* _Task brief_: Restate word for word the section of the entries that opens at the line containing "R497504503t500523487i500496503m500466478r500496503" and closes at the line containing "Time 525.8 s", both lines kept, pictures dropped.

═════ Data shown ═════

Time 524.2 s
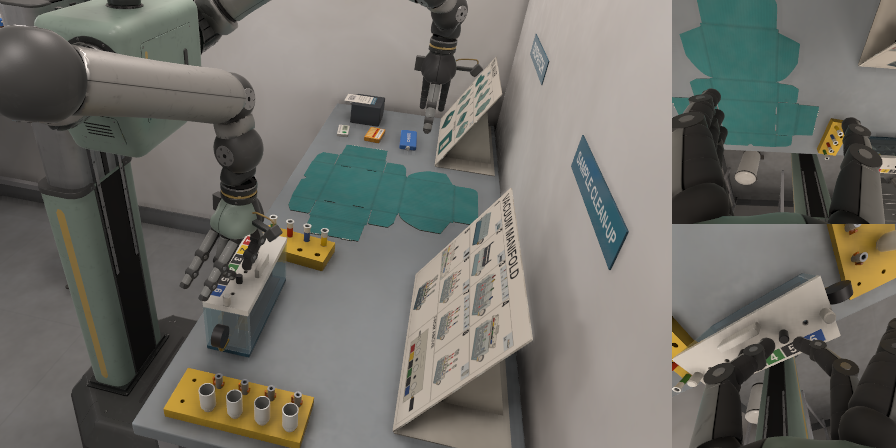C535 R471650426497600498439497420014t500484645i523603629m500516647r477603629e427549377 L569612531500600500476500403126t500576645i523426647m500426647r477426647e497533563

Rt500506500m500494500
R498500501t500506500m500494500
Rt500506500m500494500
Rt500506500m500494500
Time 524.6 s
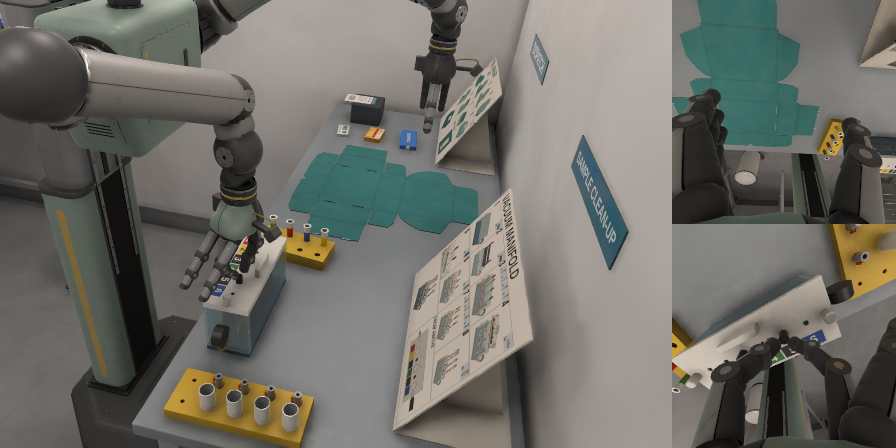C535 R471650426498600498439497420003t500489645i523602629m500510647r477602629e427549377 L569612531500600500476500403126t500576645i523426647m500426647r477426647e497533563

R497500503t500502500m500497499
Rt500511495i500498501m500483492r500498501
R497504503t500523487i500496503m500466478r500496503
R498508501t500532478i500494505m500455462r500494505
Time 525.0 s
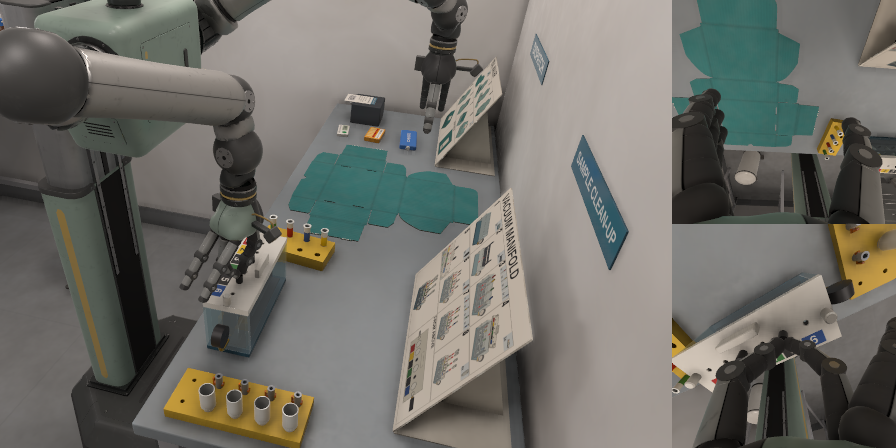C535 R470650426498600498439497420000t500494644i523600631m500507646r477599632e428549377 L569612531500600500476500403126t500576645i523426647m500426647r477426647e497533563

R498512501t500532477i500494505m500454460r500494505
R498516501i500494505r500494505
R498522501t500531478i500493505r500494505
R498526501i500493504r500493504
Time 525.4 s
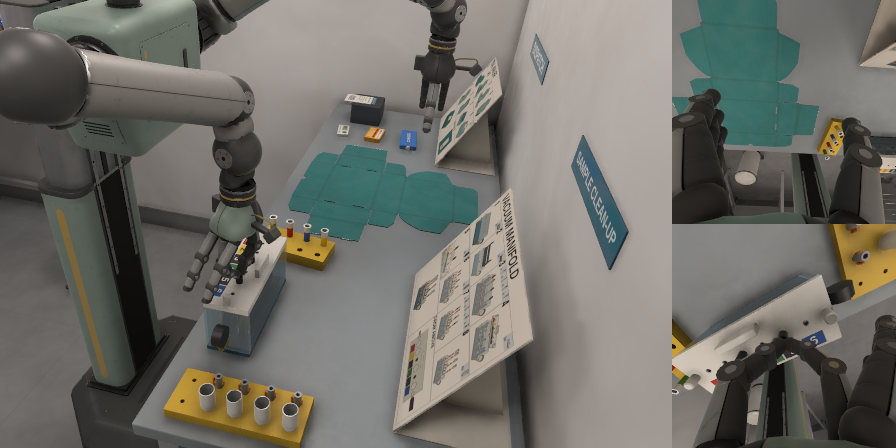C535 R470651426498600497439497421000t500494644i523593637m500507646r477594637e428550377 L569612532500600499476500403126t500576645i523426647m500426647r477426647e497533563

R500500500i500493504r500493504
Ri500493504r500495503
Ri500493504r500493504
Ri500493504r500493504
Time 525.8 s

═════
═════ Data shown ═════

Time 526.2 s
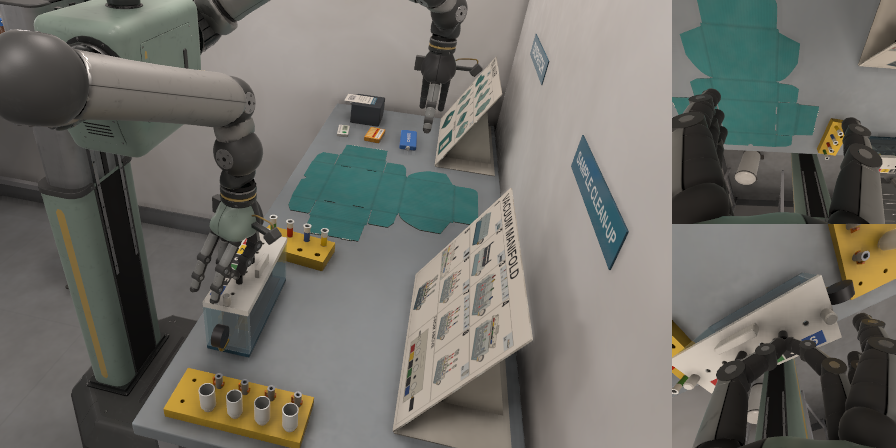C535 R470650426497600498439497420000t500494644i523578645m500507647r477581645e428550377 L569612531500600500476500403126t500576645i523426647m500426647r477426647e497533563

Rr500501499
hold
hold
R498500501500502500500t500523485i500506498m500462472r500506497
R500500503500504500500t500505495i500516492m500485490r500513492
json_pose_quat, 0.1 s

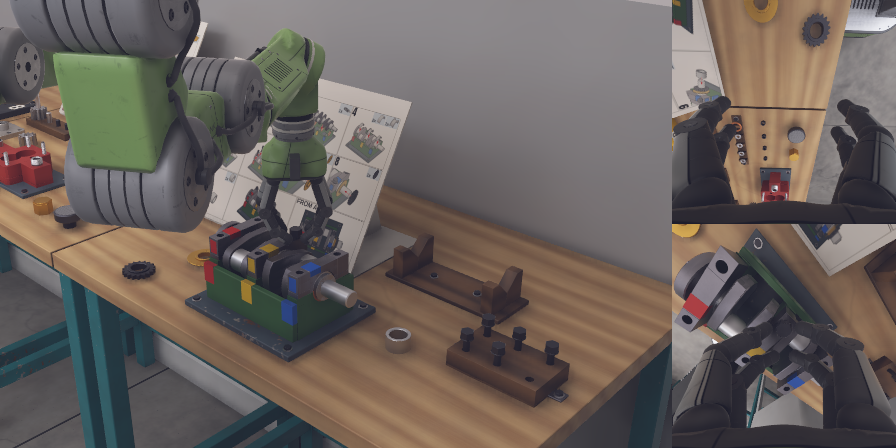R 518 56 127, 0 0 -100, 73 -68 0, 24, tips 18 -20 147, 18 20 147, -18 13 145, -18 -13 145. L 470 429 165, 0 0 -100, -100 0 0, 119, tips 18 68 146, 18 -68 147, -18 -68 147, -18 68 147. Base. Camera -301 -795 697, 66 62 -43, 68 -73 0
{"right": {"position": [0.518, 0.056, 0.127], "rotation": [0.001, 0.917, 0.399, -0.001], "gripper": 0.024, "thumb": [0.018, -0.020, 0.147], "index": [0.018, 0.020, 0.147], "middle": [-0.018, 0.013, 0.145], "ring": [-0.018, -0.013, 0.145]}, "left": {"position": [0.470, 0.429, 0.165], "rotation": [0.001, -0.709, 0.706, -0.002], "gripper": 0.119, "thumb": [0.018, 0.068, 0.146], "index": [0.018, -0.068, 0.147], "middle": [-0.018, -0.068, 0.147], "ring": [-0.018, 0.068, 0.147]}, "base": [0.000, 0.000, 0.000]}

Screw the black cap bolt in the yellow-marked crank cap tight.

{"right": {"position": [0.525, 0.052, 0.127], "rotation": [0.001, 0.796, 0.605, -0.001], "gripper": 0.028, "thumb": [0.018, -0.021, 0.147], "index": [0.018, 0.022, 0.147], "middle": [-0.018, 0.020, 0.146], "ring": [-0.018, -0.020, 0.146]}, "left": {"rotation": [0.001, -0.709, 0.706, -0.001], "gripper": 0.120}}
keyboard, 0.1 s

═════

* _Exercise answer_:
R497504503t500523487i500496503m500466478r500496503
R498508501t500532478i500494505m500455462r500494505
Time 525.0 s
C535 R470650426498600498439497420000t500494644i523600631m500507646r477599632e428549377 L569612531500600500476500403126t500576645i523426647m500426647r477426647e497533563

R498512501t500532477i500494505m500454460r500494505
R498516501i500494505r500494505
R498522501t500531478i500493505r500494505
R498526501i500493504r500493504
Time 525.4 s
C535 R470651426498600497439497421000t500494644i523593637m500507646r477594637e428550377 L569612532500600499476500403126t500576645i523426647m500426647r477426647e497533563

R500500500i500493504r500493504
Ri500493504r500495503
Ri500493504r500493504
Ri500493504r500493504
Time 525.8 s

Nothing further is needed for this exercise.